Per la maggioranza delle asd però la maggior parte delle spese possono essere considerate promiscue cioè inerenti tanto all’attività istituzionale quanto a quella commerciale.
Per la determinazione della componente commerciale (deducibile) di questi costi promiscui il Legislatore ha stabilito un preciso criterio: secondo quanto previsto dall’art. 144, co. 4 del TUIR, i costi commerciali sono deducibili in base al rapporto che c’è tra i ricavi commerciali e i ricavi complessivi dell’ente.
Per quanto riguarda invece l’Iva, sorge un’ulteriore problema, la revoca del regime della L. 398/91, per l’Agenzia delle Entrate, comporta la mancata possibilità di portare in detrazione l’iva assolta sugli acquisti inerenti l’attività commerciale, poiché la contestazione che viene fatta a posteriori dall’Ufficio è legata alla considerazione che non essendo stati tenuti i registri contabili previsti ai fini iva, non sono state annotate le fatture di acquisto e non è stato esercitato il relativo diritto alla detrazione d’imposta.

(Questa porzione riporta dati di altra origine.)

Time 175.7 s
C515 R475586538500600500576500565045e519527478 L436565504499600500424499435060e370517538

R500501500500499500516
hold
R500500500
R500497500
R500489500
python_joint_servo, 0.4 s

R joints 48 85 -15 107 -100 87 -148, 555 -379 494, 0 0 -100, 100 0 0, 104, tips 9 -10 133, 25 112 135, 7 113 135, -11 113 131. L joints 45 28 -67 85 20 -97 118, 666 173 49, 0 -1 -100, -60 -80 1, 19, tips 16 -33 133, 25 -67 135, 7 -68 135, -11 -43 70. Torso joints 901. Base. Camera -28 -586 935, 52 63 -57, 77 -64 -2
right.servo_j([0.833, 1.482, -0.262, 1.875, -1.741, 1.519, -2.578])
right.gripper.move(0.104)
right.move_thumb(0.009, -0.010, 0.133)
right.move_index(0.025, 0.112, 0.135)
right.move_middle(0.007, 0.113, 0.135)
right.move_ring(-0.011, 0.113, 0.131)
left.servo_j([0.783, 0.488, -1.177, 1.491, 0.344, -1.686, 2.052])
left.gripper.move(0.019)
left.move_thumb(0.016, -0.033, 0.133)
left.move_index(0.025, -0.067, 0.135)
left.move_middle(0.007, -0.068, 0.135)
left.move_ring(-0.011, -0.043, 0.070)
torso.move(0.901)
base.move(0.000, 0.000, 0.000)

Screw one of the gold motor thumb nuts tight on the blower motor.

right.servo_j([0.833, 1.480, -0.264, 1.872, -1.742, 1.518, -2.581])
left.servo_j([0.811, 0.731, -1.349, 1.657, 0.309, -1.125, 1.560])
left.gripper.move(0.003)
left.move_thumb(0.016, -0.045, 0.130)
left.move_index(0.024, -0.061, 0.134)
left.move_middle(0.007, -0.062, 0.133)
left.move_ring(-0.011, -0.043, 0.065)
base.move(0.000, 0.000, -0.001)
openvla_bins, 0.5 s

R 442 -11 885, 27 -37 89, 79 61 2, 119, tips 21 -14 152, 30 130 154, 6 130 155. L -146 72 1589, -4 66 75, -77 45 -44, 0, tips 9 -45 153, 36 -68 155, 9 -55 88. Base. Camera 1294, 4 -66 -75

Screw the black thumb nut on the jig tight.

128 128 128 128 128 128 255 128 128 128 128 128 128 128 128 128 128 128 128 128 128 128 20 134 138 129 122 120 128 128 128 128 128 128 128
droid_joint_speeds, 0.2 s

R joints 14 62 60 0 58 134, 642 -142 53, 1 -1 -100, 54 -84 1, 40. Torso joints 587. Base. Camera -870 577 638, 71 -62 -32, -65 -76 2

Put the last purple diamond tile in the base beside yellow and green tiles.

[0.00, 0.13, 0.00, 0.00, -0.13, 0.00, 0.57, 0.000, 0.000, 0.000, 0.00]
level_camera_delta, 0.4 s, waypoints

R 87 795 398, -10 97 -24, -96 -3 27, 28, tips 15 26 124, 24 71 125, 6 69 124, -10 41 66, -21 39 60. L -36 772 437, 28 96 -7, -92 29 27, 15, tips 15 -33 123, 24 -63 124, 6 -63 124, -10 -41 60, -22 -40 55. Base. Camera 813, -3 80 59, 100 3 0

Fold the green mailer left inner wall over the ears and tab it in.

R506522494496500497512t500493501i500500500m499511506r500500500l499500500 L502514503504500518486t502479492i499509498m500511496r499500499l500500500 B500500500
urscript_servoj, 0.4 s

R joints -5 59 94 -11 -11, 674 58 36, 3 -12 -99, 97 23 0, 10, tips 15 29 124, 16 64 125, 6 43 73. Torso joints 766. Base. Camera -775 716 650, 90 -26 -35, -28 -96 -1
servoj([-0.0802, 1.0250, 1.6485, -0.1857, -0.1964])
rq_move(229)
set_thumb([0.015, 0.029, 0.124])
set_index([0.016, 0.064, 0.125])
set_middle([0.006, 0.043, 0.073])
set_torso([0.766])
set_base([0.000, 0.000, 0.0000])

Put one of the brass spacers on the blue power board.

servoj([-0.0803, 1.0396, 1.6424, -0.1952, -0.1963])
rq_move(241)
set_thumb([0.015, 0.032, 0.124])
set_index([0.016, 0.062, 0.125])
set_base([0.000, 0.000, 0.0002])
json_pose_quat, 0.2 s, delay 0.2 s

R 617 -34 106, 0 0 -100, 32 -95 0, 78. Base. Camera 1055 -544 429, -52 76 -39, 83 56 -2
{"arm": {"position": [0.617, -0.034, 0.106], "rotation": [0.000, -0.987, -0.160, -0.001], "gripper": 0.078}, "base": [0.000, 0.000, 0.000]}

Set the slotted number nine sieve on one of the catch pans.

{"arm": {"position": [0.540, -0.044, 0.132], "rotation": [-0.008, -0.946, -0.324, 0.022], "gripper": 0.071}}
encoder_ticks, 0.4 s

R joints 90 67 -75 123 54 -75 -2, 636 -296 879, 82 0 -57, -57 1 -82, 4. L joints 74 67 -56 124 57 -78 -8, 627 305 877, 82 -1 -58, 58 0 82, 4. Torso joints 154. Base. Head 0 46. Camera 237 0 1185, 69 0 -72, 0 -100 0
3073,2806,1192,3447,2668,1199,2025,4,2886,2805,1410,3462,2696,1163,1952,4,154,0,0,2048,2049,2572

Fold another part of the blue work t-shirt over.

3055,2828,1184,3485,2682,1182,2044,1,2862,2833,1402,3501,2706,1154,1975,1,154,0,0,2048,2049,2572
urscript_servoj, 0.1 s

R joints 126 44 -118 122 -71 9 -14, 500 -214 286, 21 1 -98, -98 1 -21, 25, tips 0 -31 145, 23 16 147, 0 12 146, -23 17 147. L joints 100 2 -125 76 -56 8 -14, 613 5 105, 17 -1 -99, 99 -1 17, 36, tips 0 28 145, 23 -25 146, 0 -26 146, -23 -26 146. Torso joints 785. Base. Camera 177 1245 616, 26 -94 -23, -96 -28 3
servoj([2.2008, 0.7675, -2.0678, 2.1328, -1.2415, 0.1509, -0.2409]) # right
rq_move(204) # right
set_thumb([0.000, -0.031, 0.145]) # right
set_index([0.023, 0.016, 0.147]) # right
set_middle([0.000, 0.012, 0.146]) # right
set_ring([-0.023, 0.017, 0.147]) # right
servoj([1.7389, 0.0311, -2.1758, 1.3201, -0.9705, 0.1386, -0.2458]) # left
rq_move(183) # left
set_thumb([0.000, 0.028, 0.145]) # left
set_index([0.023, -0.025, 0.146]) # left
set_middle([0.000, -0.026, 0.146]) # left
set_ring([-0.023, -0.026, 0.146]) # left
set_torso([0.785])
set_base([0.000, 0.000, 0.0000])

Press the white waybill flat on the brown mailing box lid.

Tale rilievo è però criticabile e viola il principio della tassazione solo sul consumo finale, non tenendo in alcuna considerazione che all’epoca dell’accertamento, il soggetto in 398 non era tenuto ne alla predisposizione dei registri iva, ne all’annotazione delle fatture, ne alla compilazione della dichiarazione iva. Seguendo l’orientamento dell’Ufficio, si creerebbe una situazione paradossale in quanto si presuppongono adempimenti che, all’epoca dei fatti in contestazione, non potevano essere osservati in quanto non dovuti.
In conclusione, si osserva come, purtroppo, non tutte le regole sono certe e corrette per la rettifica dell’imponibile di un’asd a cui sia revocato il regime ex L. 398/91 a seguito di accertamento. Non resta che auspicare che da parte dell’Amministrazione finanziaria vengano stabilite regole univoche e conformi al dettato normativo e alle specificità di questi enti a garanzia dei soggetti sottoposti a controllo e naturalmente del loro rappresentanti legali, come noto corresponsabili col proprio patrimonio personale individuale.